The most popular Go dependency is…

…

As you know, destination is not as important as the journey, so now that we got this out of the way, bear with me for the rest of this article, and I’ll give you the top 10, and many more stats 😊 You might even learn a few things along the way!

Without usage statistics, finding useful and reliable dependencies can be a bit of a challenge. In the Go community, we basically have to rely either:

on "brand" name reputation: there are some very well known packages (gin, cobra, testify…) and organizations (Google, gorilla…) that we can trust,
or on side metrics such as number of GitHub stars, number of open issues, last activity, and more.

All of this can sometimes help get a feeling of how widely used and trusted a Go module is, but we could get more. What I personally want is knowing how many times a module is actually required as a project dependency to get a feeling of how "battle-tested" a library is. But to do this, I would need to build a graph of the whole (open source) ecosystem, which would be insane… You can see where this is going 😉

Mapping the Go ecosystem

My first idea was to build a list of repositories (a seed) to use as a starting point. The goal was to read the dependencies of these modules from their go.mod, download each of them, read the dependencies of these modules from their go.mod, download each of them, read the dependencies of these modules from their go.mod, download each of… well, you know the deal.

I implemented this idea on the v1 branch of my repository using mainly Github-Ranking and awesome-go as sources for building the seed. I ultimately abandoned the idea because of a few shortcomings:

the sample is largely incomplete,
cloning so many Git repositories to find their go.mod is reaaally painful and slow,
and it’s particularly biased towards repositories hosted on GitHub.

Luckily for me, I came up with a second idea: the Go modules ecosystem relies on a centralized public proxy, so surely they expose some information on these modules. And they in fact do so! The proxy APIs are documented on proxy.golang.org:

proxy.golang.org exposes metadata on each module (versions, latest, mod file…),
index.golang.org exposes a feed of all the published module versions since the introduction of the Go proxy (2019-04-10T19:08:52.997264Z, if you want to make sure not to forget its birthday).

I used this information to locally download the whole index (module names and versions) since 2019. The downloaded data is available in goproxy-modules. This can be used as a local immutable cache.

With all this data available locally, the seed is now pretty much exhaustive, and more suitable for data analysis. The processing now simply consists of iterating over every single module, downloading their go.mod file and listing their dependencies. The resulting graph can then trivially be inserted in a specialized graph database like Neo4j.

Deep diving

Neo4j is a graph oriented database. It means that unlike relational databases, it works on... graphs.

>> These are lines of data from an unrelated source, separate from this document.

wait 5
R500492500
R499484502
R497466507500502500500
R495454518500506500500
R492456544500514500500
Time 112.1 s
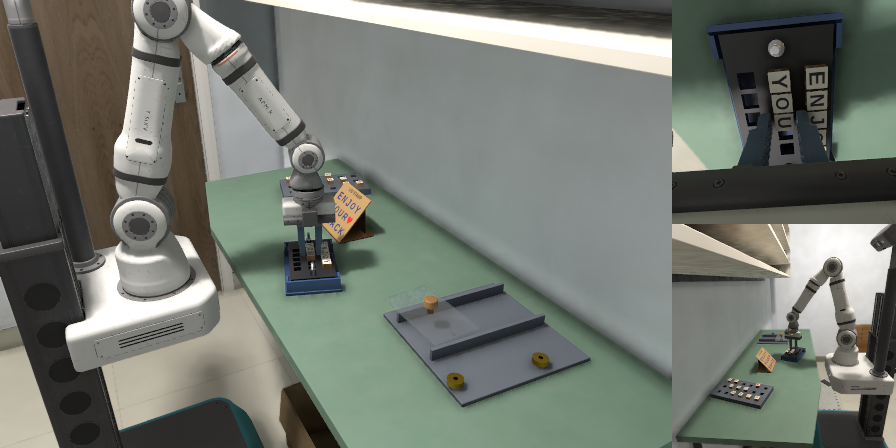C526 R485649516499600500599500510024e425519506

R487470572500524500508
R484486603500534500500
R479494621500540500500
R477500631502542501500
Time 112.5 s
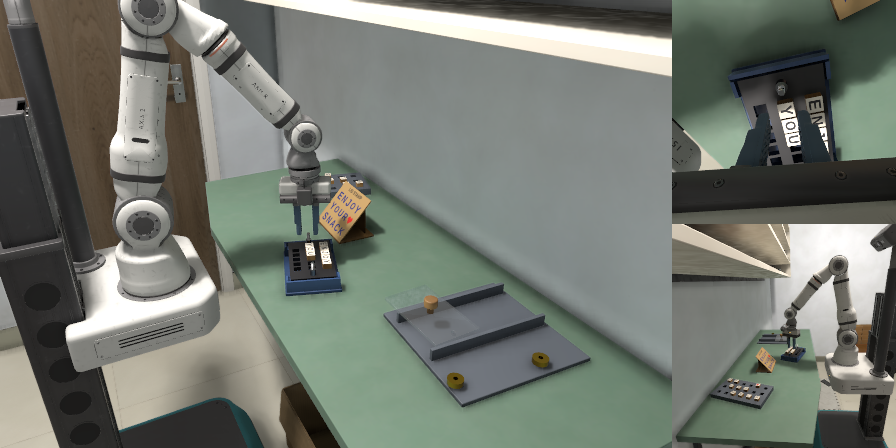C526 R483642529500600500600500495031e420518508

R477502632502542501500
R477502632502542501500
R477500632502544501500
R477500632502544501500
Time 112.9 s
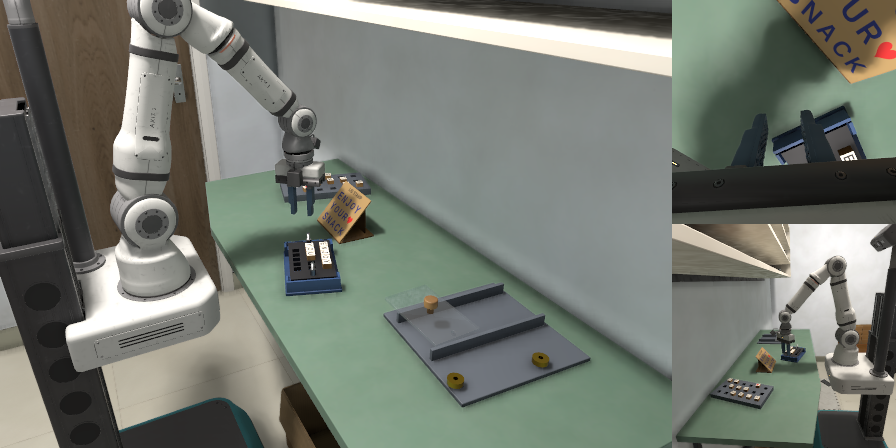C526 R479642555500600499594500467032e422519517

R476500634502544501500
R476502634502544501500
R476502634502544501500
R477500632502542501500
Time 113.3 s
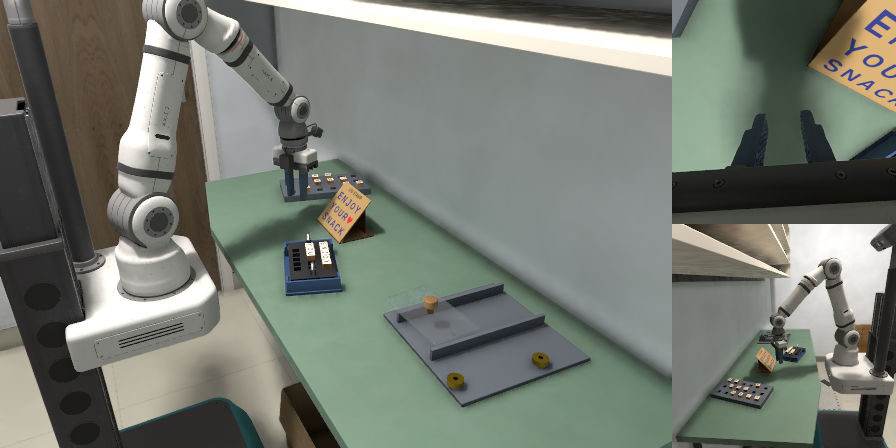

The primary way to store data in Neo4j is using nodes and relationships. This specialized data structure makes it extremely simple to model, and more importantly query huge graphs.

Neo4j, like many NoSQL databases, is schemaless, meaning you don't need to define a schema before creating data. That doesn't mean we don't need a schema, so let's see what we need!

erDiagram
    Module {
        string name
        string version
    }

    Module ||--o{ Module : DEPENDS_ON

A Go module is basically identified by its name (eg. github.com/stretchr/testify or go.yaml.in/yaml/v4) and its version. Each module can depend on other modules. We can add more properties to our nodes later on as needed.

Creating nodes

Neo4j uses Cypher as a query language. Inserting data with Cypher can be done with the CREATE clause, but in go-stats I've decided to use the MERGE clause instead because it behaves as an upsert, letting you update or do nothing in case a node already exists.

The basic Cypher query to upsert a module node is:

MERGE (m:Module { name: $name, version: $version })
RETURN m

:Module is a label attached to the node. You can think of it as the type of the node. name and version are properties of the node, they're the data belonging to each specific node.

To make sure we can't create multiple nodes with the same name-version pair, a unicity constraint is needed:

CREATE CONSTRAINT module_identity IF NOT EXISTS
FOR (m:Module)
REQUIRE (m.name, m.version) IS UNIQUE

Thanks to this constraint, if MERGE is called a second time with the same name and version properties, it won't do anything.

Creating relationships

We can then create the dependency relationships between our module nodes:

MATCH (dependency:Module { name: $dependencyName, version: $dependencyVersion })
MATCH (dependent:Module { name: $dependentName, version: $dependentVersion })
MERGE (dependent)-[:DEPENDS_ON]->(dependency)
RETURN dependency, dependent

This query will:

find modules that were created earlier using the MATCH clause and assign them to dependency and dependent,
create the directed relationship between them using the -[:DEPENDS_ON]-> syntax.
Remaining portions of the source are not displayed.